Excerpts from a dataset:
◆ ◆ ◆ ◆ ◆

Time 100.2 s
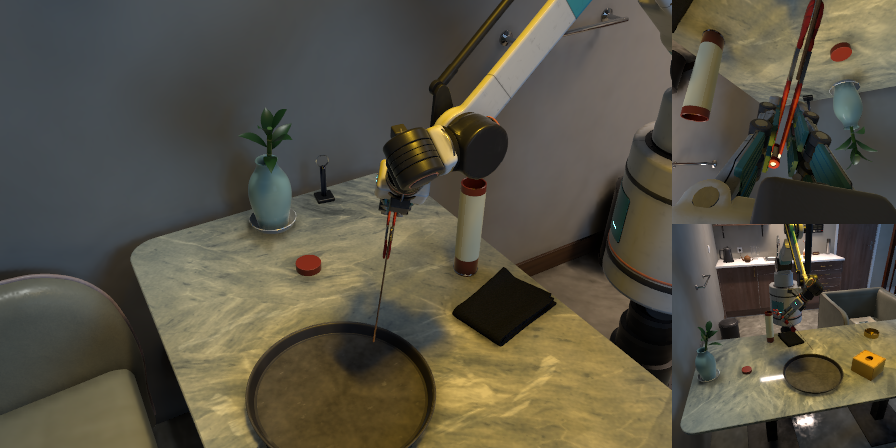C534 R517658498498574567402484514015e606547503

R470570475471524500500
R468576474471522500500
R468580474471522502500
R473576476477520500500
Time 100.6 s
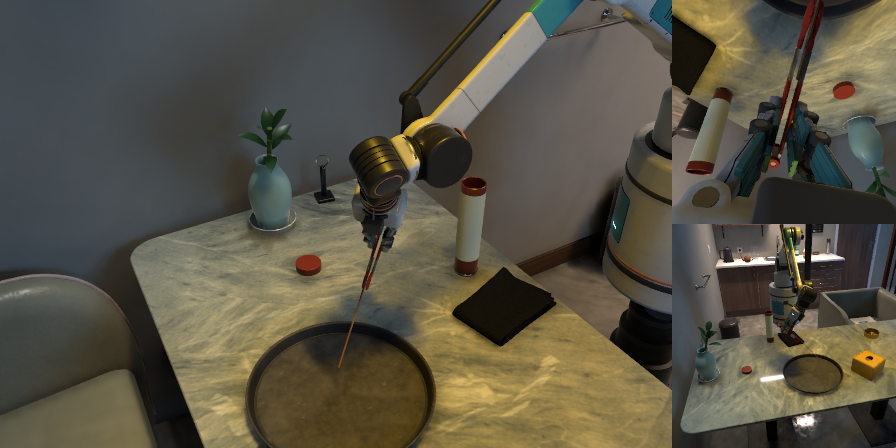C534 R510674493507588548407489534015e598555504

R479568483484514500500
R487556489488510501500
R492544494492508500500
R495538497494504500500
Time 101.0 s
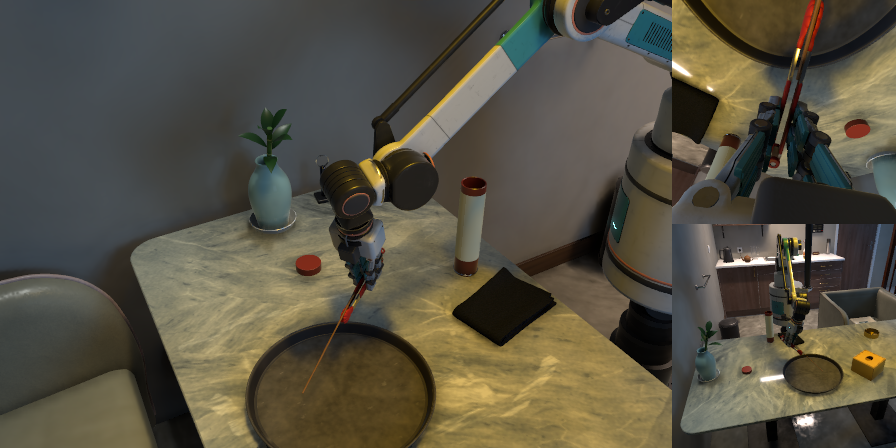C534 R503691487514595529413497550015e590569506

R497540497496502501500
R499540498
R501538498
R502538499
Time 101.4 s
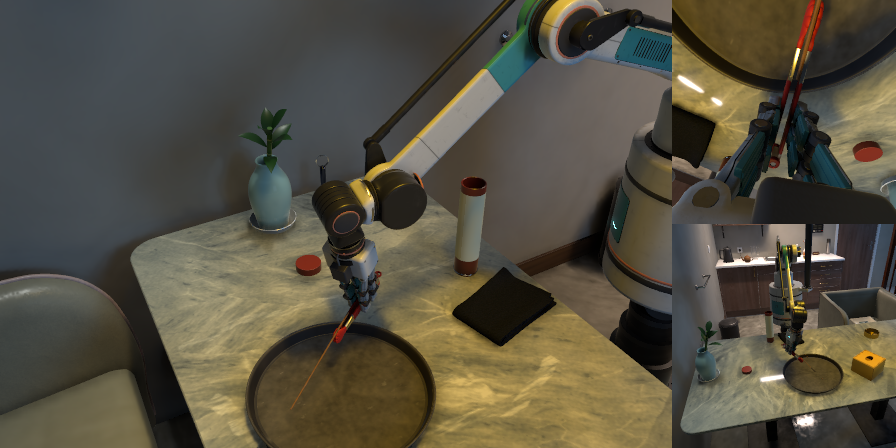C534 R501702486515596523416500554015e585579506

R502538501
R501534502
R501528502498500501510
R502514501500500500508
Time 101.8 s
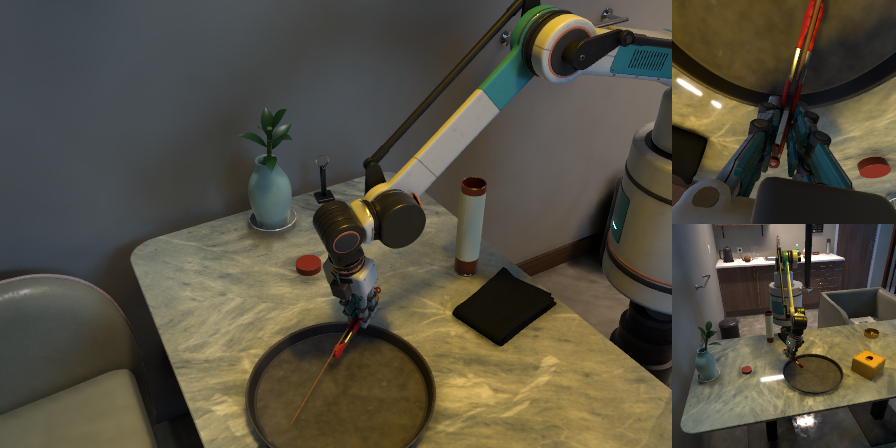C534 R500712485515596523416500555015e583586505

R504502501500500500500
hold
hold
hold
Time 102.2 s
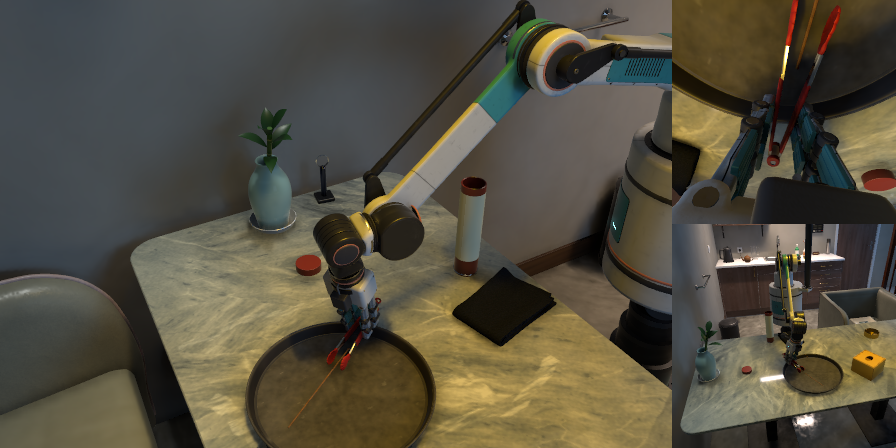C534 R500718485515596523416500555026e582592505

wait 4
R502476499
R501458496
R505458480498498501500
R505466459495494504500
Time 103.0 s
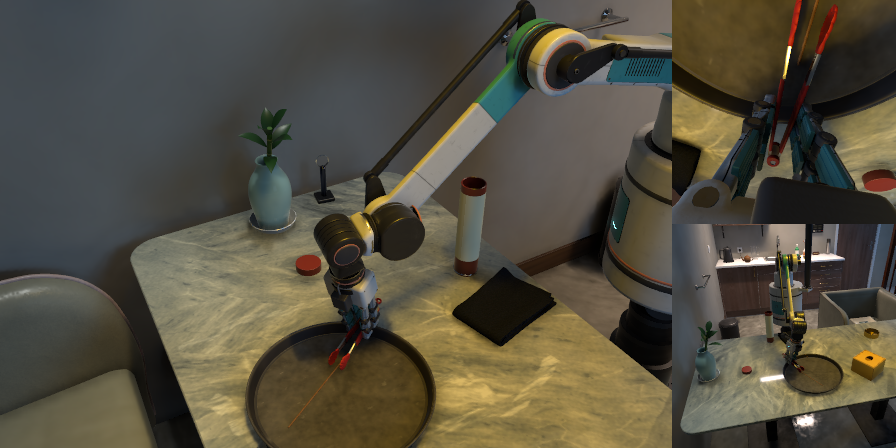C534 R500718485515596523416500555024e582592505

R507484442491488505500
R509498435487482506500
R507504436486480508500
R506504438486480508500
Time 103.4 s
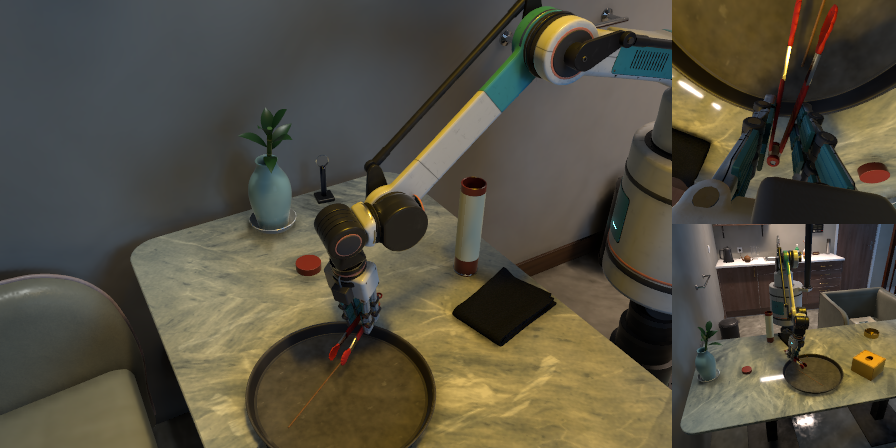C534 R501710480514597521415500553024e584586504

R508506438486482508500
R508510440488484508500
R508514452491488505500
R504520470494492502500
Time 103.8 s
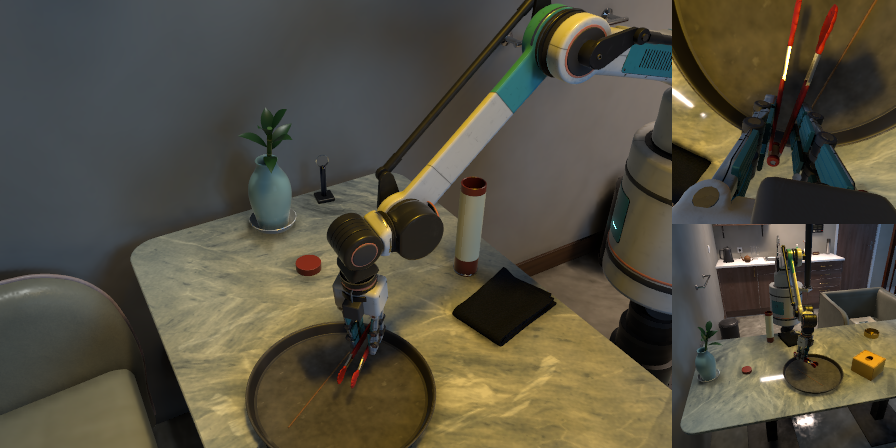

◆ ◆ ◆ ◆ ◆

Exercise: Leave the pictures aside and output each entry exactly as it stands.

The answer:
Time 100.2 s
C534 R517658498498574567402484514015e606547503

R470570475471524500500
R468576474471522500500
R468580474471522502500
R473576476477520500500
Time 100.6 s
C534 R510674493507588548407489534015e598555504

R479568483484514500500
R487556489488510501500
R492544494492508500500
R495538497494504500500
Time 101.0 s
C534 R503691487514595529413497550015e590569506

R497540497496502501500
R499540498
R501538498
R502538499
Time 101.4 s
C534 R501702486515596523416500554015e585579506

R502538501
R501534502
R501528502498500501510
R502514501500500500508
Time 101.8 s
C534 R500712485515596523416500555015e583586505

R504502501500500500500
hold
hold
hold
Time 102.2 s
C534 R500718485515596523416500555026e582592505

wait 4
R502476499
R501458496
R505458480498498501500
R505466459495494504500
Time 103.0 s
C534 R500718485515596523416500555024e582592505

R507484442491488505500
R509498435487482506500
R507504436486480508500
R506504438486480508500
Time 103.4 s
C534 R501710480514597521415500553024e584586504

R508506438486482508500
R508510440488484508500
R508514452491488505500
R504520470494492502500
Time 103.8 s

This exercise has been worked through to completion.